A child’s toy consists of a hemisphere with a right circular cone on top. The height of the cone is $12{\text{ cm}}$ and the radius of its base is $5{\text{ cm}}$ . The toy is painted red.

Calculate the length, $l$ , of the slant height of the cone.

[2]

Calculate the area that is painted red.

[4]

Markscheme

$\sqrt {{5^2} + {{12}^2}}$ (M1)

Note: Award (M1) for correct substitution in Pythagoras Formula.

= $13{\text{ (cm)}}$ (A1) (C2)

${\text{Area}} = 2\pi {(5)^2} + \pi (5)(13)$ (M1)(M1)(M1)

Notes: Award (M1) for surface area of hemisphere, (M1) for surface of cone, (M1) for addition of two surface areas. Follow through from their answer to part (a).

$= 361{\text{ c}}{{\text{m}}^2}$ ( $361.283 \ldots$ ) (A1)(ft) (C4)

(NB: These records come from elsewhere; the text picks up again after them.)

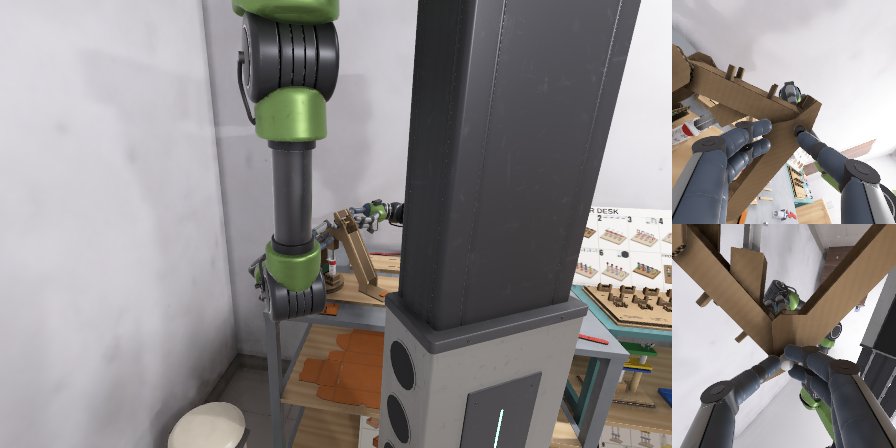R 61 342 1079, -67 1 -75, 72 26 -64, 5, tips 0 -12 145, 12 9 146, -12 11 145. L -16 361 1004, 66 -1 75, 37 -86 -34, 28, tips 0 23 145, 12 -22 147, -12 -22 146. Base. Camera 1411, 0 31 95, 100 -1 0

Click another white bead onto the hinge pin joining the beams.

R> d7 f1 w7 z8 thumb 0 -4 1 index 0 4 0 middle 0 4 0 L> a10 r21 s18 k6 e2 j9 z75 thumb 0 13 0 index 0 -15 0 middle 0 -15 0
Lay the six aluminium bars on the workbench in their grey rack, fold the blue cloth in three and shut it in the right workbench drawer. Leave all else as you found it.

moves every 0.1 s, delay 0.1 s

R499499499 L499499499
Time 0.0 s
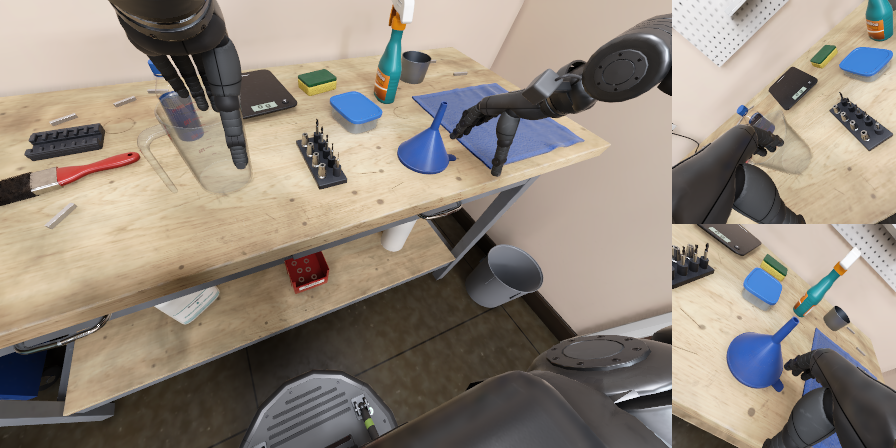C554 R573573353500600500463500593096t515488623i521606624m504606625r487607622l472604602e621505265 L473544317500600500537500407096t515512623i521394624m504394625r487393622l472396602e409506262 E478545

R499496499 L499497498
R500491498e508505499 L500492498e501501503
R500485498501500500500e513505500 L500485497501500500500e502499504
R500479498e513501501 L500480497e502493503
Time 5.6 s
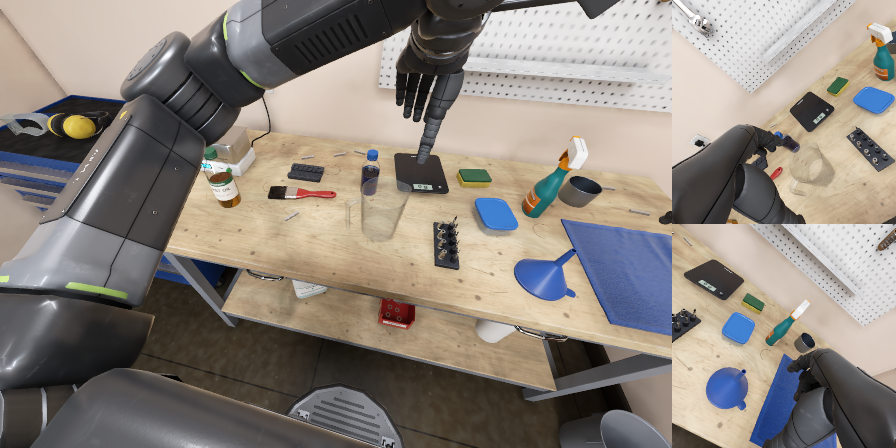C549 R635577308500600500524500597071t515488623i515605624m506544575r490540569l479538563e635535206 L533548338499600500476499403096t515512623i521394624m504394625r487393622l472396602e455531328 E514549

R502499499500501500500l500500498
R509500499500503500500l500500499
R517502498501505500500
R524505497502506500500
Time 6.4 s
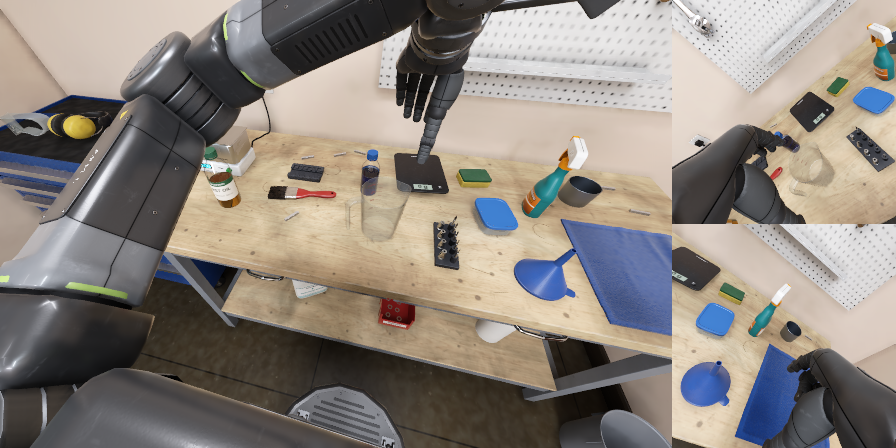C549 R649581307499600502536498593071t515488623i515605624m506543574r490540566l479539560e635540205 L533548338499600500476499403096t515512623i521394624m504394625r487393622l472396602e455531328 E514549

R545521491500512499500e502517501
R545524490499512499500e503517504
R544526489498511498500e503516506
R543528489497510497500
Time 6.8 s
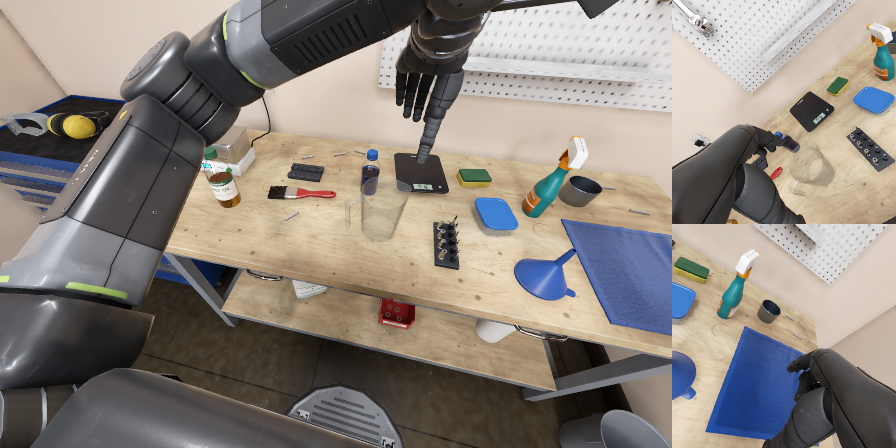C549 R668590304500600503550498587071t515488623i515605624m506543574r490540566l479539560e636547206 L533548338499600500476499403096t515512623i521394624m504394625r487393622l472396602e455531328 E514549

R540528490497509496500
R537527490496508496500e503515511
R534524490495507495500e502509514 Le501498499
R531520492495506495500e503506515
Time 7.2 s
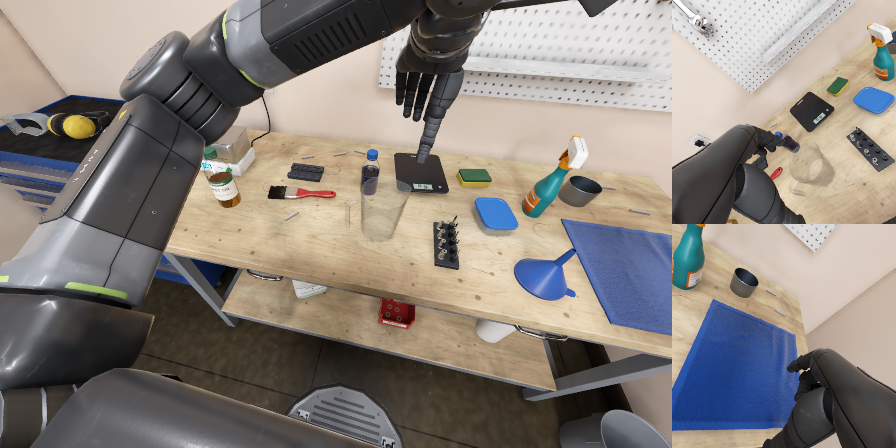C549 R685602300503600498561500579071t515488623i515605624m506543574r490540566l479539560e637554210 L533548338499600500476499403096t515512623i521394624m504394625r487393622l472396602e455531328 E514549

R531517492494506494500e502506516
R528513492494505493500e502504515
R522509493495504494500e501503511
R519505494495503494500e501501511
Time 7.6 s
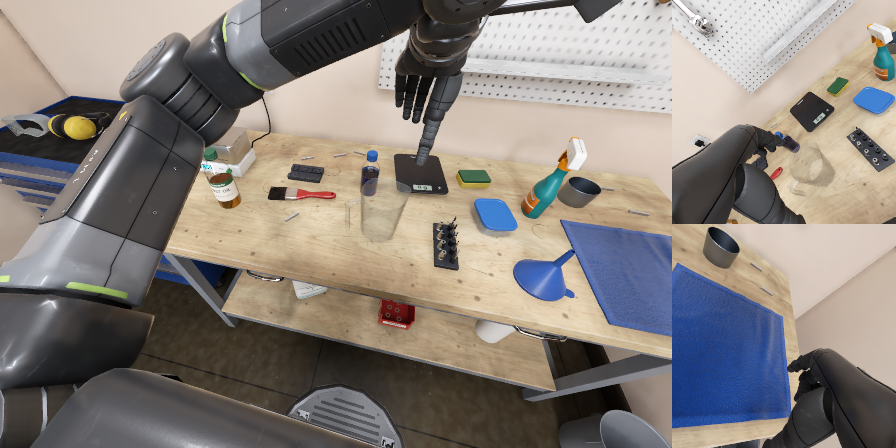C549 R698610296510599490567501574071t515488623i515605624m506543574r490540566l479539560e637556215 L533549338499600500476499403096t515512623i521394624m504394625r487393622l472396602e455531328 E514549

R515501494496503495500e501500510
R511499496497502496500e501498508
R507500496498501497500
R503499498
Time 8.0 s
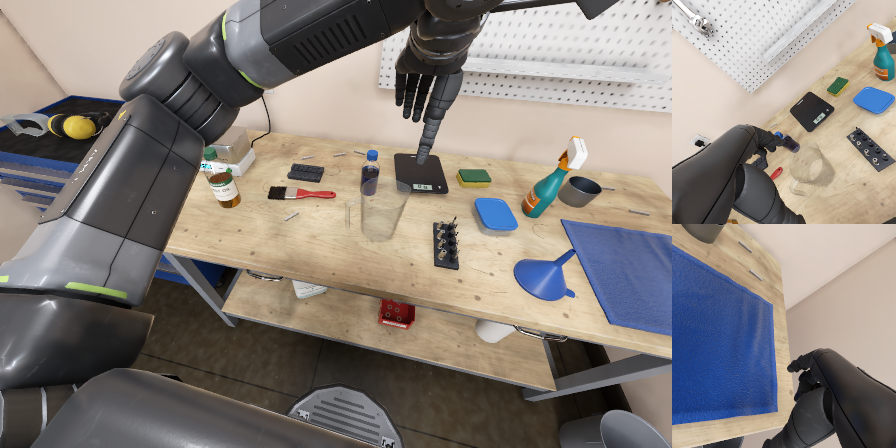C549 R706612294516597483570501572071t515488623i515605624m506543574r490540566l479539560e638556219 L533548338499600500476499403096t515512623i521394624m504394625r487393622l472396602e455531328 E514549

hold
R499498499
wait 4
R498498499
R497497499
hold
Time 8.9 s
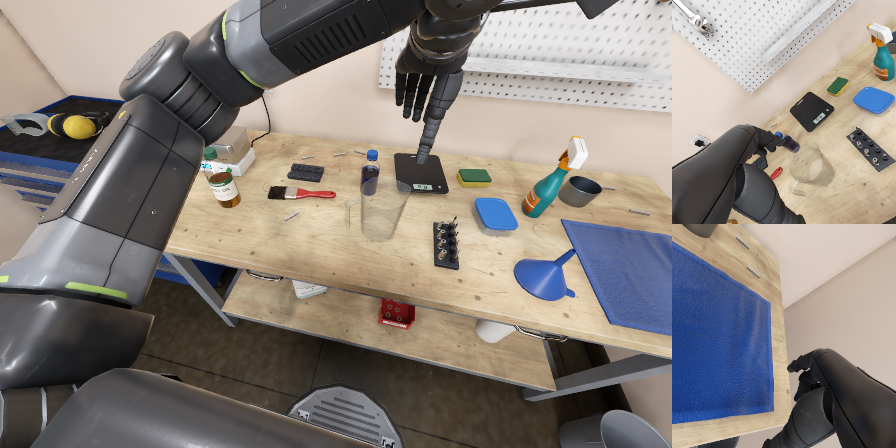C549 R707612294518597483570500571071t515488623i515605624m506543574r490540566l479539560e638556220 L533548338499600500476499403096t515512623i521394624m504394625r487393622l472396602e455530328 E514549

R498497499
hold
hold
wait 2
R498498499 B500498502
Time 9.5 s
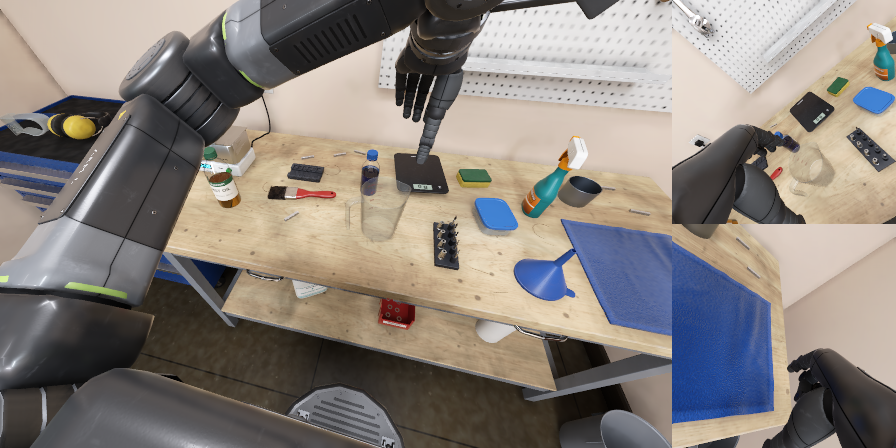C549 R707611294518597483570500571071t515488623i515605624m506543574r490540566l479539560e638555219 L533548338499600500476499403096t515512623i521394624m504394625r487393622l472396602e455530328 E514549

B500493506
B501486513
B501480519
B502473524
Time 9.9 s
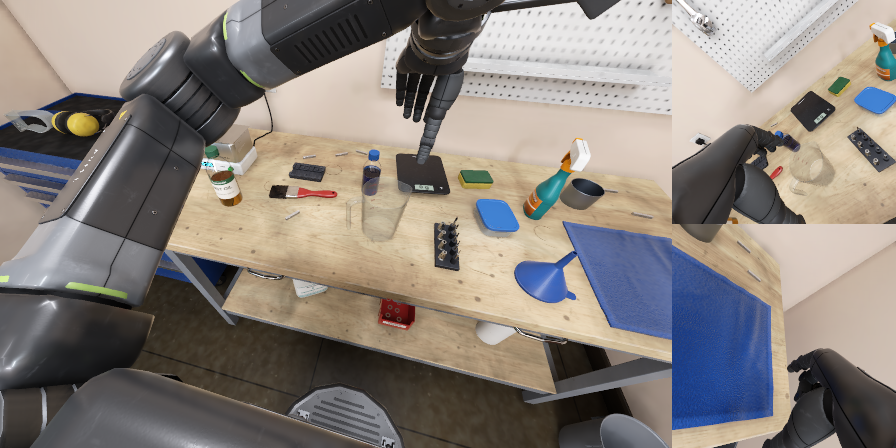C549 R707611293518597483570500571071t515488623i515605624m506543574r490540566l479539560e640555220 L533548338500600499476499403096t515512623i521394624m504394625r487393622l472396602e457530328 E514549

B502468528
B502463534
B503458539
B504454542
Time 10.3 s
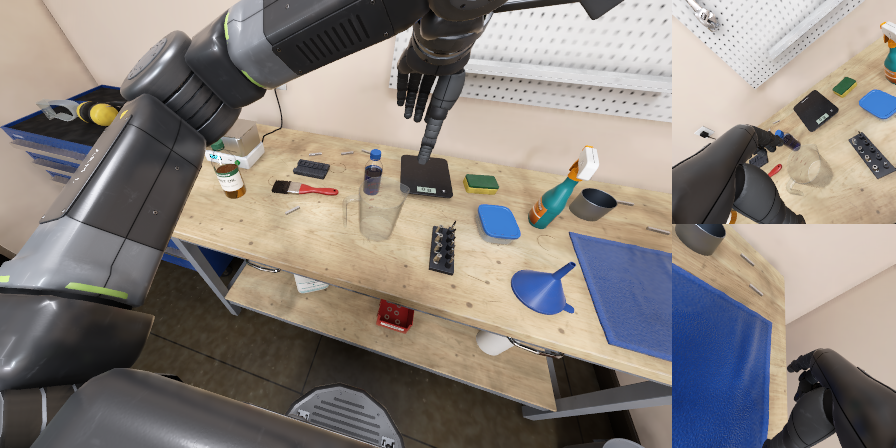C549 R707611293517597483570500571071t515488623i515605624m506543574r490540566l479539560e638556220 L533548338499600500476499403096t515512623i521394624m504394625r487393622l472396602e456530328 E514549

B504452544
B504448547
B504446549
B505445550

Note: The answer is $361{\text{ c}}{{\text{m}}^2}$ , the units are required.

Examiners report

[N/A]

Syllabus sections

Topic 5 - Geometry and trigonometry » 5.4 » Geometry of three-dimensional solids: cuboid; right prism; right pyramid; right cone; cylinder; sphere; hemisphere; and combinations of these solids.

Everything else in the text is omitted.